新国立劇場の『こちぜん』シリーズ第3弾。演劇芸術監督の小川絵梨子氏演出。

作:ラジブ・ジョゼフ、

翻訳:小田島創志

 

フマーユーン:成河

バーバル:亀田佳明

 

二日間のプレビュー後、動きが整理されて、メリハリがついてすっきりした印象。上演時間も約100分から約90分。その分密度が上がり、感情の揺さぶられ度が大きくて、声を出して笑って笑って、くすって笑って、ぼろぼろぼろぼろ涙が溢れて溢れて、改めて思うのはこれは「今」の「わたしたち」の物語。

私たちは、ある意味誰もがフマーユーンであり、心のどこかにバーバルを抱えて、それとは気づかずにもがいて生きているのかもしれない。フマーユーンに会社で働く同僚たちを重ね、バーバルにこの時代に「自分」を持つことで生きづらくなってしまった友人たちの子どもたちの事を思う。。。。

 

素直に美しい舞台。美術は東宝エリザベートやレディ・ベスでもおなじみの二村周作氏、最近多用されがちな映像よりもより鮮明に情景を描き出す照明は松本大介氏。スタッフ、出演者ともに最高峰の組合せを見せて貰える。

 

ここからネタバレ含みますので、読みたくない方はスクロールしないでくださいね。

改行がわりに以前行ったインド旅行の写真を貼りますねウインク

タージ・マハル

ガンジス河の朝日

毎日カレーで幸せだったなぁ♥

最終日のニューデリー

 

フマーユーンは権力に逆らわず長いものに巻かれて生きることを選択する。幼馴染のバーバルとはバーイー(義兄弟のような意味合いかな)でニコイチで大人になり、今でも二人セットでタージマハルの夜明けの警護をする衛兵。でも父親は将軍で権力の中枢にいるのに自分は落ちこぼれの息子。

 

何気にね、フマーユーンは一番汚くて辛い仕事はやらない。いつもバーバル。そう、2万人の4万本の手を切るのも、排水溝のつまりを取るのも、切り落とされた手を丁寧に一つずつ拾うのも全てバーバル。恐らくフマーユーン本人は全く意識してないし、むしろ劣等感を抱えているつもりだろうけれど、どこかで、将軍の息子であることの優越感を抱えているように見えた。

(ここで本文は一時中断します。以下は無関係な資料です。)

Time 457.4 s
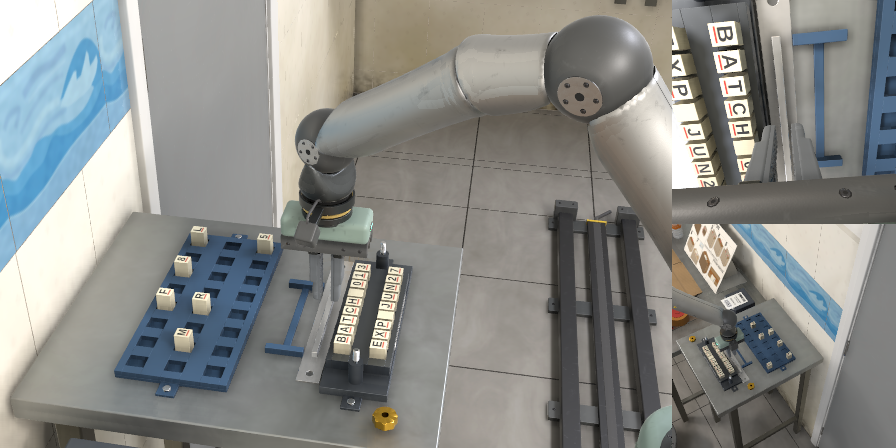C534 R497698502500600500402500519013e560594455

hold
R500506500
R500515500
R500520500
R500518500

そして、バーバルはきっとそれに気づいていて、それでもなお彼を愛している。まるっとフマーユーン(フマ)を受け入れている。

 

フマはバーバルの両手を切り落とした時、彼はその傷口を焼いてくれなかった・・・そうして、永遠にバーバルを失った…。

 

一人で警護に立つフマーユーン、隣にバーバルの幻を見て、二人でジャングルで迷った日の事を思い出す。二度と帰らない幸せな日を。

 

皇帝の命令が絶対だと信じて疑わないフマーユーン、けれどね、バーバルがいなくなっても後任が補充されない程度の仕事、タージマハルの衛兵という仕事。名もなき衛兵。

 

「美」に異常に執着するバーバルの生い立ちを想像してみる。綺麗なものをみて空想することで辛い現実世界から逃れようとしているのか。それとも本能的にこの世界の矛盾を感じているのか。星って何?って考えて宇宙船を飛行船を空想するバーバルは、変わり者でいわゆる「ふつう」の子どもではなかったんだろうなぁ。

 

現実世界の私たちは無自覚のまま日々に追われ、自分の中のフマーユーンは、自分の中のバーバルを殺し続けている・・・、そうjして少しずつ自分を殺していく…。だからこそ、私は演劇を見て、音楽を聴いて、美術に触れて、旅行に行く。知らないことに触れたい。感じたい。美に触れて感じたい。自分のなかのバーバルを見失わないために・・・。